The legacy HD-audio stuff is resolved with the recent DMIC detection on 5.4, I suppose?
Unfortunately not completely. The Broxton and Coffelake PCI IDs are also shared by the SST / Legacy HDA drivers, so the universal kernel will be confused (at least snd_hda_intel will be loaded as first).
I don't see any issues with this. The use of the DSP is only required when DMICs/I2S/SoundWire are used, or the firmware contains processing. Using the firmware is passthrough mode brings no added value.
If the only thing that's done is manage an HDaudio link, the legacy is just fine.
Yes, but the dependancy on the PCI probe order specified just by the module name is not really nice at all. We are just lucky that the legacy snd_hda_intel is first.

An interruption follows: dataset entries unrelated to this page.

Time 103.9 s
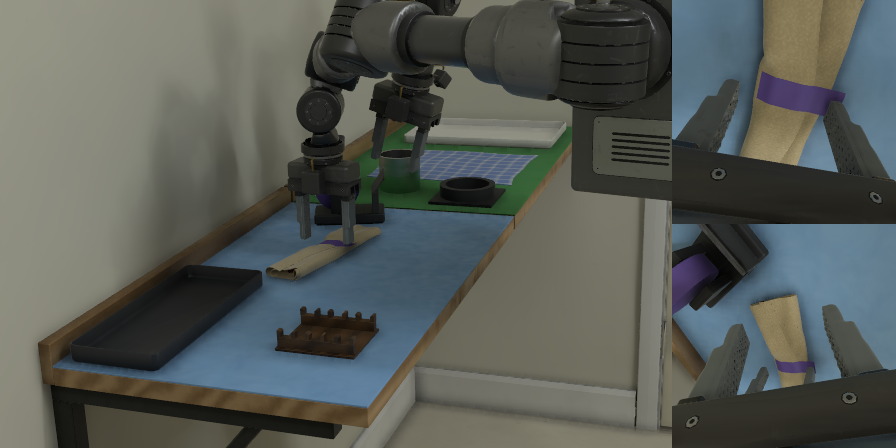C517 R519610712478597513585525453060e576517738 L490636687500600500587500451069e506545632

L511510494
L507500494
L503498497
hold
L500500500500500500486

> the first part essentially does the same thing as this patch, the second > relies on quirks. I've been busy with other things but indeed it's high > time we closed this for distributions.
Yes, and I have to say, it's too late for the hardware vendors right now. I will probably apply my patch to our distribution (I don't care too much about chromebooks - the user can change the module/driver behaviour manually) until we have a better code.

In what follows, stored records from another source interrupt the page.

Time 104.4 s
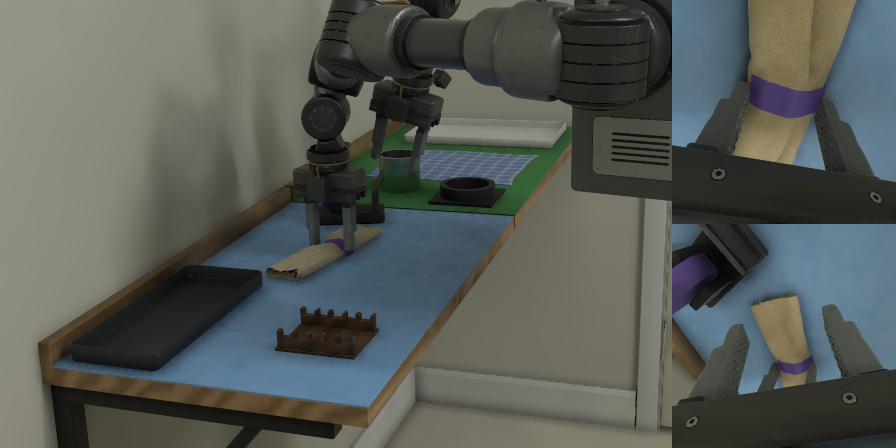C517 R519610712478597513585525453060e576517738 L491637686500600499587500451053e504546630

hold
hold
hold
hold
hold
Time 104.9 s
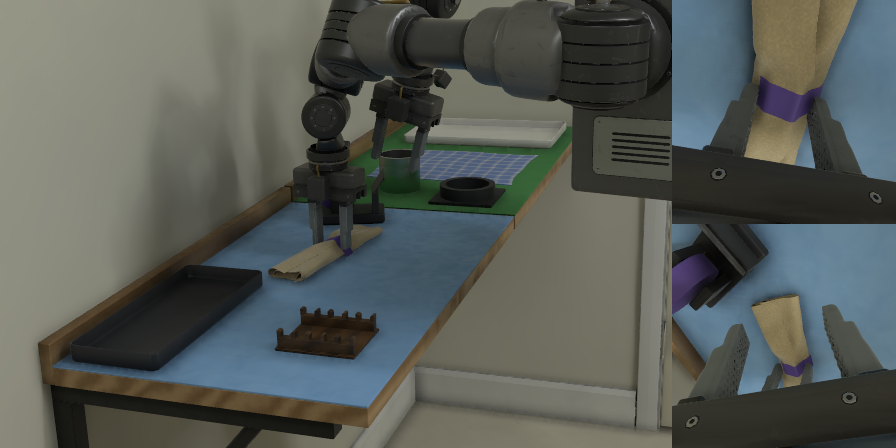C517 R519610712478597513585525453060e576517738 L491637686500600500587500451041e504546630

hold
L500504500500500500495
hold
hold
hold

>> Boot log from Lenovo Carbon X1 (7th gen) with the default settings: >> >> snd_hda_intel 0000:00:1f.3: Digital mics found on Skylake+ platform, aborting probe >> snd_soc_skl 0000:00:1f.3: SOF driver is preferred on this platform, aborting probe >> sof-audio-pci 0000:00:1f.3: warning: No matching ASoC machine driver found >> sof-audio-pci 0000:00:1f.3: DSP detected with PCI class/subclass/prog-if 0x040380 >> .... >> >> Perhaps, it may be more wise to create one shared module and all >> three drivers should call the driver detection routine(s) from one >> place. > > We did look into this and it's a bit complicated in terms of plumbing.

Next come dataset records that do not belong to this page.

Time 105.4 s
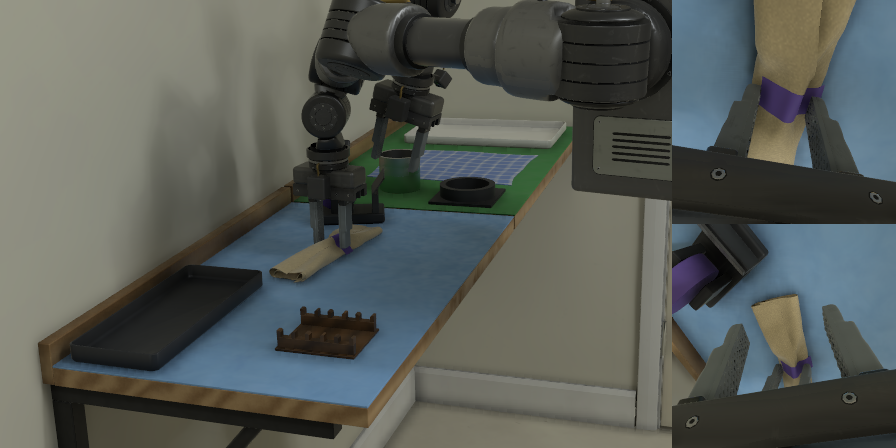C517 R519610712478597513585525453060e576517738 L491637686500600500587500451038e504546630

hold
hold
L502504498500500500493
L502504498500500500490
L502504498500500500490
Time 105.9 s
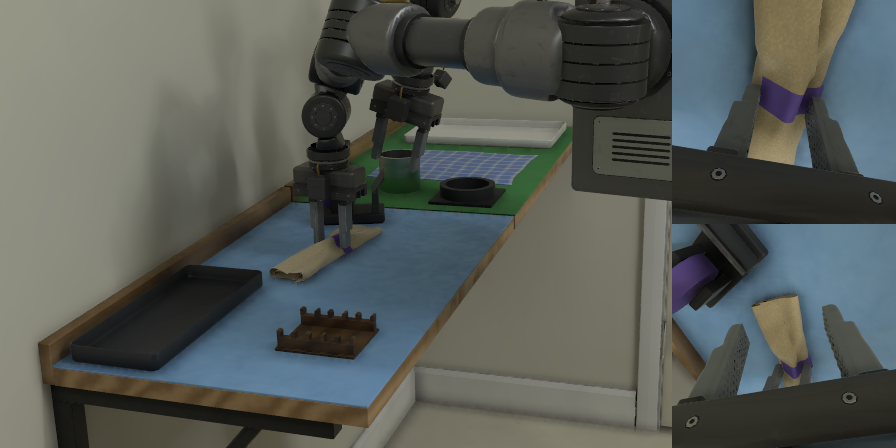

Could you elaborate more here? I believe that for the runtime environment where all drivers are compiled in the kernel, it might make sense to have this code at one place and installed only once for all three (or may be four in the soundwire future) drivers.
We should have one straight way which driver/module is used. The separate conditions in the mentioned drivers will cause problems. Also, it will simplify things for the end user. One module parameter (in the driver selector library) is better than three or four to make things working (if the DMI / whatever table is not preset correctly for the new hardware).
Well, one question is where to put this option. I thought of HD-audio core in the past, but it's not always the common place any longer. We may introduce yet another common module just for an option, but it sounds little appealing to me in comparison with the needed resources.
Basically the deployment of SST is only for the already existing devices, and all newer should go for SOF. And, the pattern Pierre mentioned should cover almost all use cases. This made me believing that a simple switch is no mandatory request.
In anyway, Jaroslav's patch looks like a good starting point. We can build up a few more exceptions (SKl/KBl/APL Chromebooks with DMIC) on top of it, then we've done mostly, right?
Yes, there are only a handful of quirks really.
It seems like a not very rubust solution for me. If you don't like to have a standalone module, the code might be included to all drivers, but we losethe possibility to control the auto detection behaviour from the one place (one module parameter).
Perhaps, we can rename snd_intel_nhlt() module and put the auto-detection code there. It's required by all mentioned drivers, so the extra resources required for this new code are minimal.
it's kinda what my patches were about, there was a central set of quirks in sound/soc/intel/common called by SOF/SST drivers.
Yes, but no legacy HDA... I can expect that we want to use DSP to enable some effects or decoders on hardware which has this co-processor in the near future.
I don't disagree, but I have more modest goals for the near future. There are quite a few intermediate steps to make before enabling fancy processing, with the transition to HDAudio+DMICs there are multiple gaps in the stack, e.g. the dependency on UCM, support for mute buttons and LEDs, hardware volumes handled by PulseAudio, firmware/topologies pushed to distributions with packages, etc.